The muffled reverberation of a bass voice, and the stony echo of a brief laugh, sounded from beyond the chamber door. Appalled, Thur hastily pulled the plank cover back over Uri's crate, banging his thumb painfully between box and lid to quiet the clatter. Too late to escape? He turned around, eyes raking the chamber for cover.

The candles blew themselves out all at once, without a puff of breeze, plunging the room into darkness scarcely relieved by the night glimmer of starlight reflected up from the lake through the deep barred window embrasure. A hand that Thur did not think he could have seen even in daylight grasped his shoulder. "Down, boy!" a whisper that moved on no breath tingled in his ear.

Too frightened to argue, he crouched and shuffled under the table. The door clicked closed and the lock snicked shut. Thur shrank back against the wall, and a piece of cloth poked into his hand with the insistence of a dog snuffling up to be petted. It was light and soft, like linen, and he pulled it up over himself.

A real and solid iron key scraped in the lock, and the bolt clacked back again. Thur peeked over his cloth cover at the wavering yellow glow reflecting from a hand-held lantern. The guards, come looking for him?

Two men's footsteps crossed the floor, one's booted, one's slipper-soled. I wish it were the guards, he thought in sudden sick perception.

Messer Vitelli's voice rang hollow in the stonewalled chamber. "Do you smell hot wax, my lord?"

Chapter Eleven

Fiametta rubbed her drooping eyelids and stretched her arms high in an effort to fight off drowsiness. The watered wine and bread she'd had for supper was not so grand a feast as to induce torpor, but she'd slept poorly last night, turning over and over on the crackling straw, worrying about Thur, constantly disturbed by the rustling and coughing and movements of the other women in the overcrowded dormitory. Not to mention the fleas. She scratched a red welt on her elbow.

Abbot Monreale's workroom was warm, the plastered walls of the second-floor chamber still retaining the heat of the day, and the light from the single candle beside her was golden and cozy.
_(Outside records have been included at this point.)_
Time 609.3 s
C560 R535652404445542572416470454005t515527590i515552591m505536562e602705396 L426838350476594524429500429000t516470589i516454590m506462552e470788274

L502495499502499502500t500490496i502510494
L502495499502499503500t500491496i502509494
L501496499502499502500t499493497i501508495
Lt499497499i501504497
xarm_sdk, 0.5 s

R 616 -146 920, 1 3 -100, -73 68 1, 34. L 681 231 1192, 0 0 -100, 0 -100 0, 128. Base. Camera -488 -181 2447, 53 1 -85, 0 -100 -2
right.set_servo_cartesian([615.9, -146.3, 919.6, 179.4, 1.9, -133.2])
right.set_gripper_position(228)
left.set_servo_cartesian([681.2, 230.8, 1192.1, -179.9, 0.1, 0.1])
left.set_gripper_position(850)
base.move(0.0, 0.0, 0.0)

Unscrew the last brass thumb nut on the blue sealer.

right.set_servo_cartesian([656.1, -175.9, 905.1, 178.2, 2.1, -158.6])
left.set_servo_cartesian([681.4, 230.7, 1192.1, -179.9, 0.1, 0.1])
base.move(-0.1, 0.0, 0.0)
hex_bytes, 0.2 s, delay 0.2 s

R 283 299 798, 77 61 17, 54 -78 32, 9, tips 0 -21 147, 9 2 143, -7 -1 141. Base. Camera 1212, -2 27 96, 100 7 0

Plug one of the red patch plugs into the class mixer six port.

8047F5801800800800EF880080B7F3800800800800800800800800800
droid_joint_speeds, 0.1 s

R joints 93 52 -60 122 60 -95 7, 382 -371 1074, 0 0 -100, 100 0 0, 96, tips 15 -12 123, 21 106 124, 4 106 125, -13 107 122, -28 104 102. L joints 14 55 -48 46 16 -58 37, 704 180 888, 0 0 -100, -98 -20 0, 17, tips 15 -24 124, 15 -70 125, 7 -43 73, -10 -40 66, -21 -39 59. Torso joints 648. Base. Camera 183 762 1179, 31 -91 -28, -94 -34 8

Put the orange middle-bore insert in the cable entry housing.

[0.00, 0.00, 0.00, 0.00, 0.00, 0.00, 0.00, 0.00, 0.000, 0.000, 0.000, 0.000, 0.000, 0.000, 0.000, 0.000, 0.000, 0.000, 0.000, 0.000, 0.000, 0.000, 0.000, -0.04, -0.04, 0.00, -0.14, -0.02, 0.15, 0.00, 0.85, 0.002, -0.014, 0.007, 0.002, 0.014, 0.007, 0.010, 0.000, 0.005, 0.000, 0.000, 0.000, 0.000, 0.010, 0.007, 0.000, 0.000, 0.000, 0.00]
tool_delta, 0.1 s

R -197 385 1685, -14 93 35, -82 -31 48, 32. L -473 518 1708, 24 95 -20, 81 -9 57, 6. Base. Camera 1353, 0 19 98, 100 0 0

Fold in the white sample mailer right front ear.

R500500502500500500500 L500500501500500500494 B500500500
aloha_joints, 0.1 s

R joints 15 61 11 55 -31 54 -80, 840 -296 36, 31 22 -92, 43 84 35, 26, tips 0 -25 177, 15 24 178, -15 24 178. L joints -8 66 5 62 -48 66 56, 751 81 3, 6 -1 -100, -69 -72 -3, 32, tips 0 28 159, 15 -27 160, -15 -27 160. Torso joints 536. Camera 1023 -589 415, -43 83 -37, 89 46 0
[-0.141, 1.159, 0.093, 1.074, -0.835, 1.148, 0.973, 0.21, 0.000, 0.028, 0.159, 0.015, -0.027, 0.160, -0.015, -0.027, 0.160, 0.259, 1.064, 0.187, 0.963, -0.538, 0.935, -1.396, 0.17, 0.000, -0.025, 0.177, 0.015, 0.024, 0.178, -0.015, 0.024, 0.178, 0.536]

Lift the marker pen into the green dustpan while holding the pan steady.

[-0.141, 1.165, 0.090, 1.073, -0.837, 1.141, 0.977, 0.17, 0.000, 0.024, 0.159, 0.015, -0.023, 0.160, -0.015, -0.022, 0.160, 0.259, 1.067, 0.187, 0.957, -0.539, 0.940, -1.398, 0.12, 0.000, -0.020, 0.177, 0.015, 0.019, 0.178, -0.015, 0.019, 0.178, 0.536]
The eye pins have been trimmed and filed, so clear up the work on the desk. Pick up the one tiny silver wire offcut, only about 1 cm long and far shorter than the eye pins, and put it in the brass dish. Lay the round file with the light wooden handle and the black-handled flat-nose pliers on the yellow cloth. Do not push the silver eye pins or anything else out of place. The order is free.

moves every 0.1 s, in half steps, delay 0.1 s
She wriggled her hips on the hard perch of her barrel-seat, planted her elbows on the table, and let her chin sink back into her hands. On the tray before her the three remaining tambourines, the mouth-twins to the little ears Thur carried, remained stubbornly mute. Were they still working... ? Yes, her day's practice at keeping them enspelled had made it an almost automatic process, like absentminded humming. They conveyed nothing because they had nothing to convey.

In the next room she could hear Abbot Monreale pause to cough, pace, and continue his dictation to Brother Ambrose. A letter to the Bishop of Savoy, describing their desperate situation, calling for help, magical if not military. A futile letter. How did Monreale propose to dispatch it? The day had passed in an ominous, overheated quiet, without even the usual desultory exchanges of curses and crossbow bolts between the besiegers and the defenders on the monastery walls. No new herald or emissary had come to the gates today, no new refugees. No one at all. It was as if Lord Ferrante's grip tightened chokingly around them.